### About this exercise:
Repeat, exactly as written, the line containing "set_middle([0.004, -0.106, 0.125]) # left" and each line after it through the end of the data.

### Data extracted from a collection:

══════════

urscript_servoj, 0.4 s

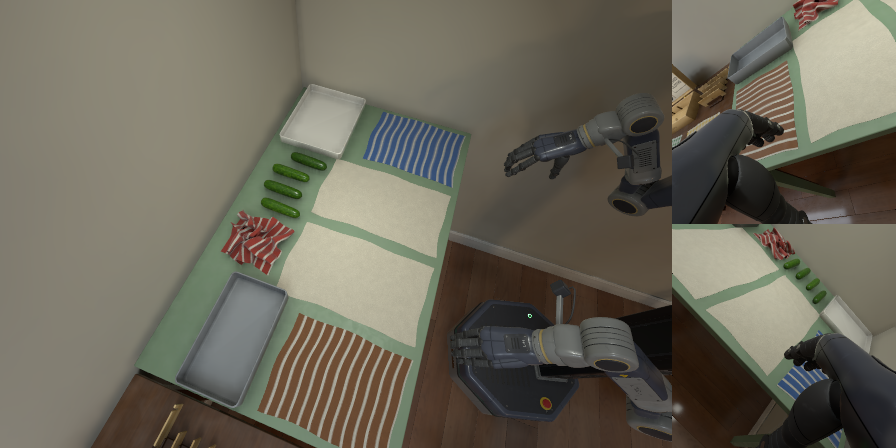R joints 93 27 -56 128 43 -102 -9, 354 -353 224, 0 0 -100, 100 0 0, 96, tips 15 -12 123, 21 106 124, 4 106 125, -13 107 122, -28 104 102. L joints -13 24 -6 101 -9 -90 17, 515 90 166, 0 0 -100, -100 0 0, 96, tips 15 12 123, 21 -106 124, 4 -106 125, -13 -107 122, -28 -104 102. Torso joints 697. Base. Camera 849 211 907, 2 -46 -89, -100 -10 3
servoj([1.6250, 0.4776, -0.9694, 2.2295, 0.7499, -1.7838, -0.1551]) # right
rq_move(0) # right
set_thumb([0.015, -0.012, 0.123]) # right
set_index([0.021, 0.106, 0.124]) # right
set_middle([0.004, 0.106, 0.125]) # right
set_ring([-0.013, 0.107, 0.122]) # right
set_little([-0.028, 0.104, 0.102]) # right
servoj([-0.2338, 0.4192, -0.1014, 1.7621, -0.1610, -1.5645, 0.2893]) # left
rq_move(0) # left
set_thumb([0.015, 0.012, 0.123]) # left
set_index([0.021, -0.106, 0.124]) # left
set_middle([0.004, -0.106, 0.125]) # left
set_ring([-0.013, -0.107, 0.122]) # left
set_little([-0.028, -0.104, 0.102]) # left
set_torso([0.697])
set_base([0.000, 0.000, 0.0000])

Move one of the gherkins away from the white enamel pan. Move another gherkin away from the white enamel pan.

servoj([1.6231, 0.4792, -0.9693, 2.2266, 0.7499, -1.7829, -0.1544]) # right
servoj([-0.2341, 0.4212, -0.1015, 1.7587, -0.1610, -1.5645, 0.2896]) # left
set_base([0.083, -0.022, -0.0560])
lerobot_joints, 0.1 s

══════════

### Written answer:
set_middle([0.004, -0.106, 0.125]) # left
set_ring([-0.013, -0.107, 0.122]) # left
set_little([-0.028, -0.104, 0.102]) # left
set_torso([0.697])
set_base([0.000, 0.000, 0.0000])

Move one of the gherkins away from the white enamel pan. Move another gherkin away from the white enamel pan.

servoj([1.6231, 0.4792, -0.9693, 2.2266, 0.7499, -1.7829, -0.1544]) # right
servoj([-0.2341, 0.4212, -0.1015, 1.7587, -0.1610, -1.5645, 0.2896]) # left
set_base([0.083, -0.022, -0.0560])
lerobot_joints, 0.1 s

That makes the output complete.